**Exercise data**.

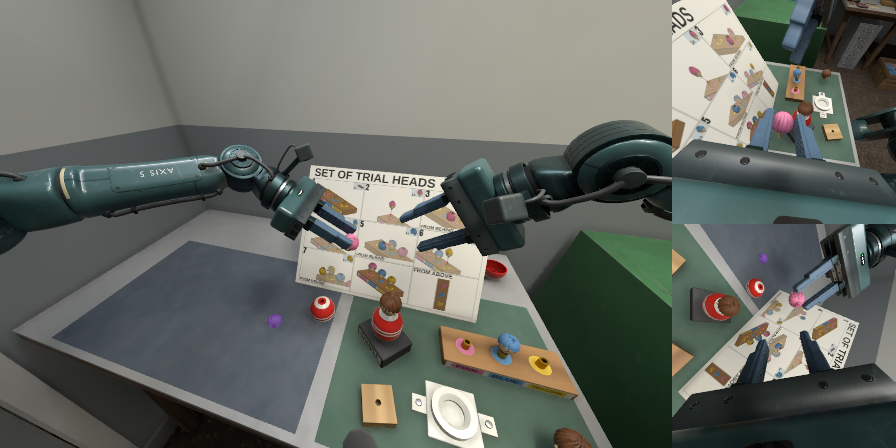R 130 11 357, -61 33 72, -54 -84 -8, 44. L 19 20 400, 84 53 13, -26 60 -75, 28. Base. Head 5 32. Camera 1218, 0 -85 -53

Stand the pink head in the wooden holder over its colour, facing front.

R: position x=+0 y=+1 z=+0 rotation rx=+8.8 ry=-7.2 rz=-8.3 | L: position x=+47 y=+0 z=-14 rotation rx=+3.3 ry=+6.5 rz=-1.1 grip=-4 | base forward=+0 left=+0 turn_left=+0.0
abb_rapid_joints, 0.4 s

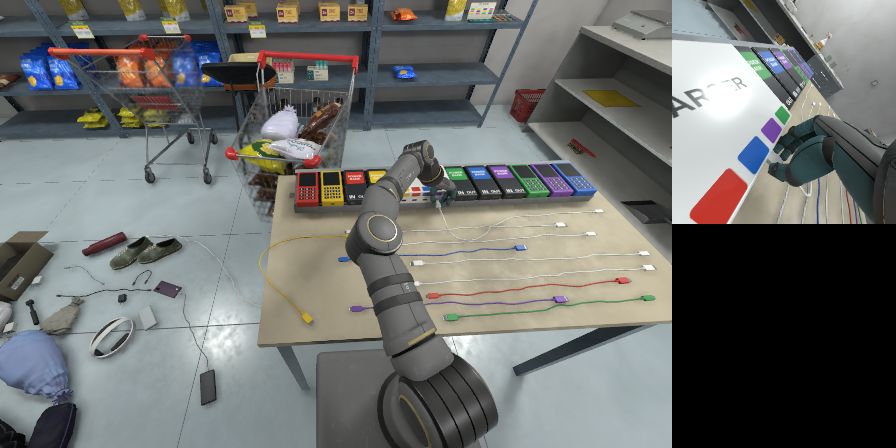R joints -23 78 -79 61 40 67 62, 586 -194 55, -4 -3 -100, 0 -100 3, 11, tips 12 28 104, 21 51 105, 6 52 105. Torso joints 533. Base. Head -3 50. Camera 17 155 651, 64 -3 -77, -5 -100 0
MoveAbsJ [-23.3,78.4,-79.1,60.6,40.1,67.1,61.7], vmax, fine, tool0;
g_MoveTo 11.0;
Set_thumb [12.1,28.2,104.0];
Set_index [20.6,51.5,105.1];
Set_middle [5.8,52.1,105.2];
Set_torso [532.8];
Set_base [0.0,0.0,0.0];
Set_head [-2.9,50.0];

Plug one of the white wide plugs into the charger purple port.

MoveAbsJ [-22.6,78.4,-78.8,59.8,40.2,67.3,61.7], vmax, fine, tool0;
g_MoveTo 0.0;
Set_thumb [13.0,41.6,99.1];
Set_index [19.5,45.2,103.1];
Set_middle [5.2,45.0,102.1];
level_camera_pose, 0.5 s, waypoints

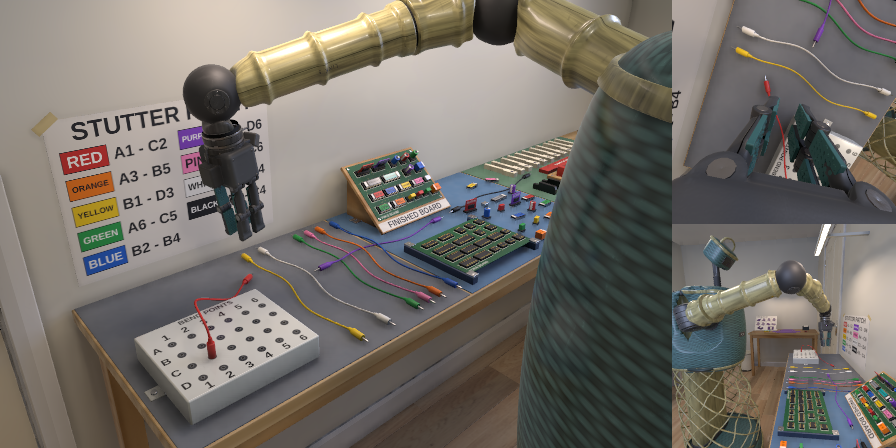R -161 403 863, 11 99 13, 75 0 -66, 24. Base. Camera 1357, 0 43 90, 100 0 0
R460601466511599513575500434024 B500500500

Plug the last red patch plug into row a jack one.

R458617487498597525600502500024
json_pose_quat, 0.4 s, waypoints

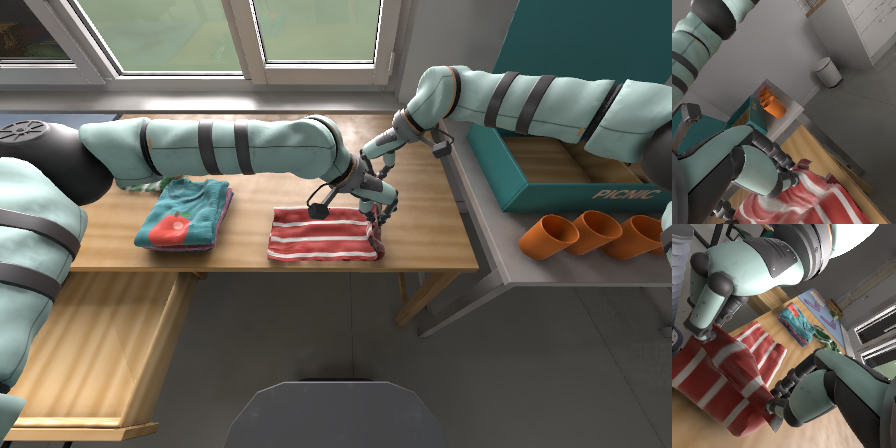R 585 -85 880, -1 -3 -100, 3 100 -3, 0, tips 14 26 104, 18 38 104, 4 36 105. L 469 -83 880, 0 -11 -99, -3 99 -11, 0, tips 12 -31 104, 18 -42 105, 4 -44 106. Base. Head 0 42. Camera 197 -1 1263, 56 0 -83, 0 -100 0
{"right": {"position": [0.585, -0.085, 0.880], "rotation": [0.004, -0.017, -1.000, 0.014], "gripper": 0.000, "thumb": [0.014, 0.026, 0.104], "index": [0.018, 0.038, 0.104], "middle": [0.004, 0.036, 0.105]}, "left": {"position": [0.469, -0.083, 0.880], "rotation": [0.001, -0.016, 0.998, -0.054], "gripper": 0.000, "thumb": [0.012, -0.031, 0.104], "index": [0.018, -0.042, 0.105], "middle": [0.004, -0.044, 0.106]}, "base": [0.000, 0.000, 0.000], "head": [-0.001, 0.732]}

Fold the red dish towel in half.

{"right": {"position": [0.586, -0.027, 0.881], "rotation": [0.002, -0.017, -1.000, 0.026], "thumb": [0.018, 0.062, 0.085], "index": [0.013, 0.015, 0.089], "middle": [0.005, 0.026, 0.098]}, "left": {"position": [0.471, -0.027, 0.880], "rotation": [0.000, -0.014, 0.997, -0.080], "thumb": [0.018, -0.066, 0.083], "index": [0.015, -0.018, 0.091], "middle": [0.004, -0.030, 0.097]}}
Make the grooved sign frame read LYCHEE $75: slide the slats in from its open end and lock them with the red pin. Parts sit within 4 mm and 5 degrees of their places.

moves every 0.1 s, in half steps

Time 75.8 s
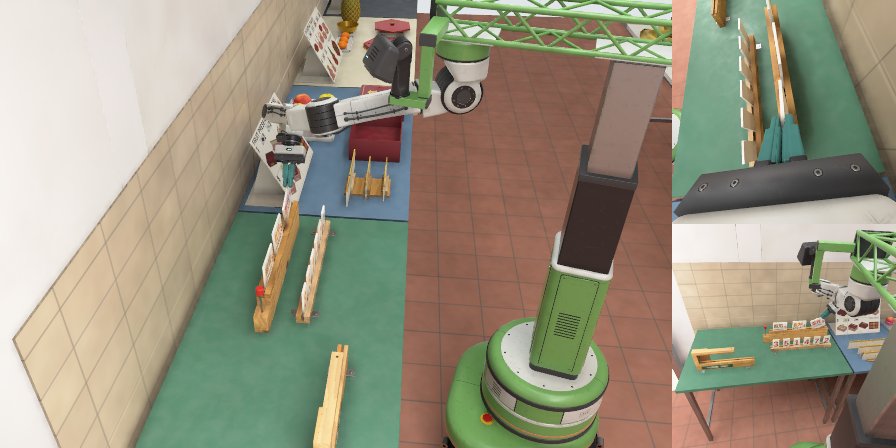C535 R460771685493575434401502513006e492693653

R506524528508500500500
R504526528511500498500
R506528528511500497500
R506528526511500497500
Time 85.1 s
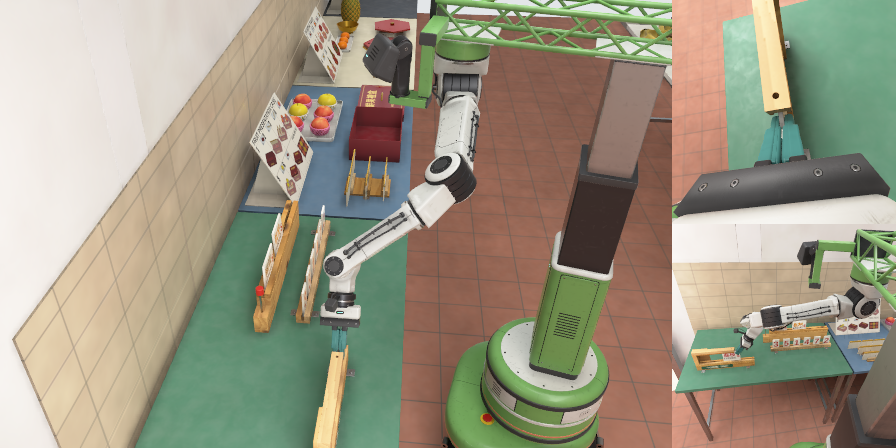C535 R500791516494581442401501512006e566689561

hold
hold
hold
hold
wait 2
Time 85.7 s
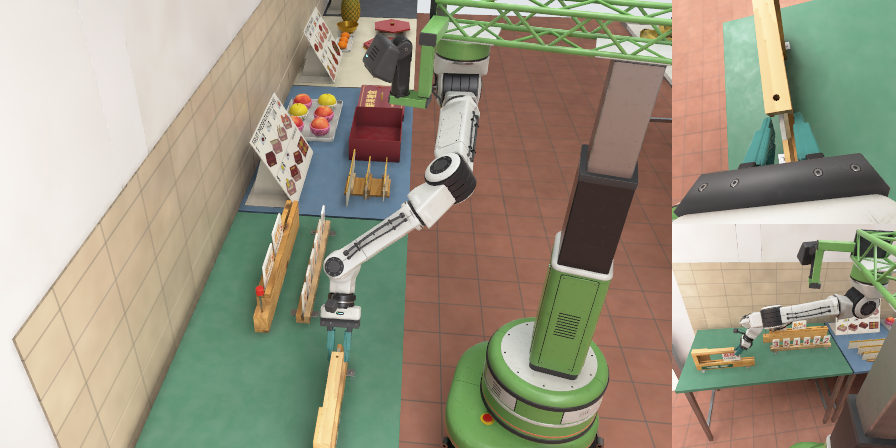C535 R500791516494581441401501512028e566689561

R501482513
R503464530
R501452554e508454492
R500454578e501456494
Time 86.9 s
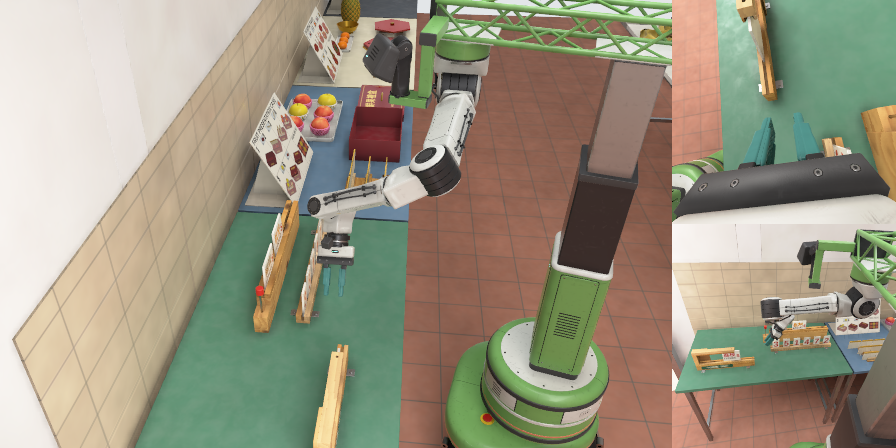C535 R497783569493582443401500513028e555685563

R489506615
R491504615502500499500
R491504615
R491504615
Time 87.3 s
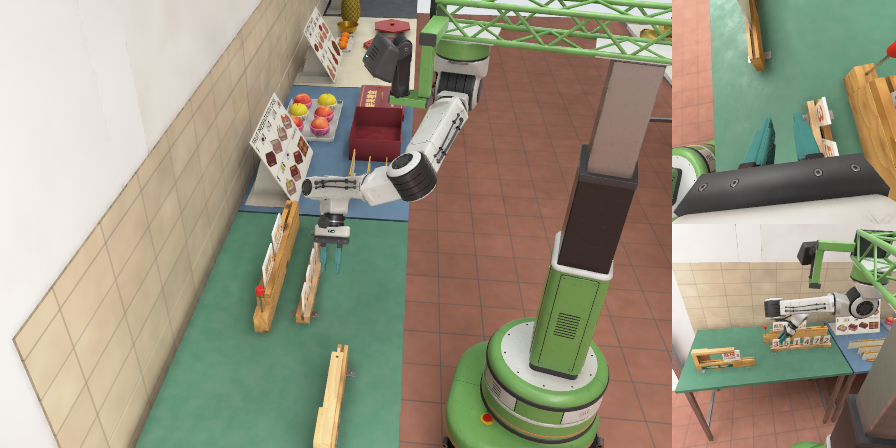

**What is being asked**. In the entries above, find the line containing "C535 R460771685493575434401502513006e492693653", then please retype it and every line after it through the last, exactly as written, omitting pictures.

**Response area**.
C535 R460771685493575434401502513006e492693653

R506524528508500500500
R504526528511500498500
R506528528511500497500
R506528526511500497500
Time 85.1 s
C535 R500791516494581442401501512006e566689561

hold
hold
hold
hold
wait 2
Time 85.7 s
C535 R500791516494581441401501512028e566689561

R501482513
R503464530
R501452554e508454492
R500454578e501456494
Time 86.9 s
C535 R497783569493582443401500513028e555685563

R489506615
R491504615502500499500
R491504615
R491504615
Time 87.3 s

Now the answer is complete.